En esta sección, se muestra el orden de los comandos necesarios para pasar de un archivo .mov sin procesar a y encriptados empaquetados para DASH o HLS. Para tener el objetivo de Por ejemplo, convertiremos un archivo de origen a una tasa de bits de 8 Mbs con una resolución. una resolución de 1080p (1920 x 1080).

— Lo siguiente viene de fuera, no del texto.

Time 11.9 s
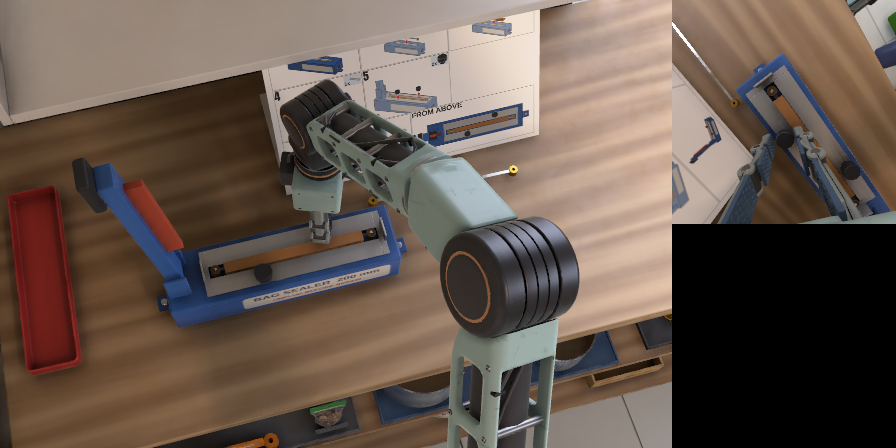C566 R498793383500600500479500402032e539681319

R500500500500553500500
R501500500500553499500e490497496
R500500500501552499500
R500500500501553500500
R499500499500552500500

Ajusta estos valores según tus necesidades.

DASH/WebM

  1. Convierte el tipo de archivo y el códec.

    En este comando, puedes usar liborbis o libopus para el códec de audio.

    ffmpeg -i glocken.mov -c:v libvpx-vp9 -c:a libvorbis -b:v 8M -vf setsar=1:1 -f webm tmp_glocken.webm

  2. Crear una clave de encriptación de clave clara

    openssl rand -hex 16 > media.key

  3. Demux (separar) el audio y el video, encriptar los archivos nuevos y generar un archivo de descripción de presentación multimedia (MPD).

    packager \
  input=tmp_glocken.webm,stream=video,output=glocken_video.webm \
  input=tmp_glocken.webm,stream=audio,output=glocken_audio.webm \
  --enable_fixed_key_encryption \
  --enable_fixed_key_decryption \
  --keys label=:key=INSERT_KEY_HERE:key_id=INSERT_KEY_ID_HERE \
  --mpd_output glocken_webm_vod.mpd

  4. Remux (combinar) las transmisiones de audio y video Si utilizas un video de la aplicación, es posible que no necesites hacerlo.

    ffmpeg -i glocken_video.webm -i glocken_audio.webm -c copy glocken.webm

DASH/MP4

  1. Convierte el tipo de archivo, el códec de video y la tasa de bits.

    ffmpeg -i glocken.mov -c:v libx264 -c:a aac -b:v 8M -strict -2 tmp_glocken.mp4

  2. Crear una clave de encriptación de clave clara

    openssl rand -hex 16 > media.key

  3. Demux (separar) el audio y el video, encriptar los archivos nuevos y generar un archivo de descripción de presentación multimedia (MPD).

    packager \
  input=tmp_glocken.mp4,stream=video,output=glocken_video.mp4 \
  input=tmp_glocken.mp4,stream=audio,output=glocken_audio.m4a \
  --enable_fixed_key_encryption \
  --enable_fixed_key_decryption \
  --keys label=:key=INSERT_KEY_HERE:key_id=INSERT_KEY_ID_HERE \
  --mpd_output glocken_mp4_vod.mpd

  4. Remux (combinar) las transmisiones de audio y video Si utilizas un video de la aplicación, es posible que no necesites hacerlo.

    ffmpeg -i glocken_video.mp4 -i glocken_audio.m4a -c copy glocken.mp4

HLS o MP4

HLS solo admite MP4, así que primero deberás convertir al contenedor de MP4 códecs compatibles.

  1. Convierte el tipo de archivo, el códec de video y la tasa de bits.

    ffmpeg -i glocken.mov -c:v libx264 -c:a aac -b:v 8M -strict -2 glocken.mp4

  2. Crear una clave de encriptación de clave clara

    openssl rand -hex 16 > media.key

  3. Crea un archivo de información clave

    packager \
  'input=glocken.mp4,stream=video,segment_template=output$Number$.ts,playlist_name=video_playlist.m3u8' \
  'input=glocken.mp4,stream=audio,segment_template=output_audio$Number$.ts,playlist_name=audio_playlist.m3u8,hls_group_id=audio,hls_name=ENGLISH' \
  --hls_master_playlist_output="master_playlist.m3u8" \
  --hls_base_url="http://localhost:5000/" \
  --enable_fixed_key_encryption \
  --enable_fixed_key_decryption \
  --keys label=:key=INSERT_KEY_HERE:key_id=INSERT_KEY_ID_HERE

Eso fue una gran cantidad de digerir, pero esperamos que ahora puedas encriptar tus datos con confianza. A continuación, te mostraremos cómo agregar contenido multimedia para tu sitio.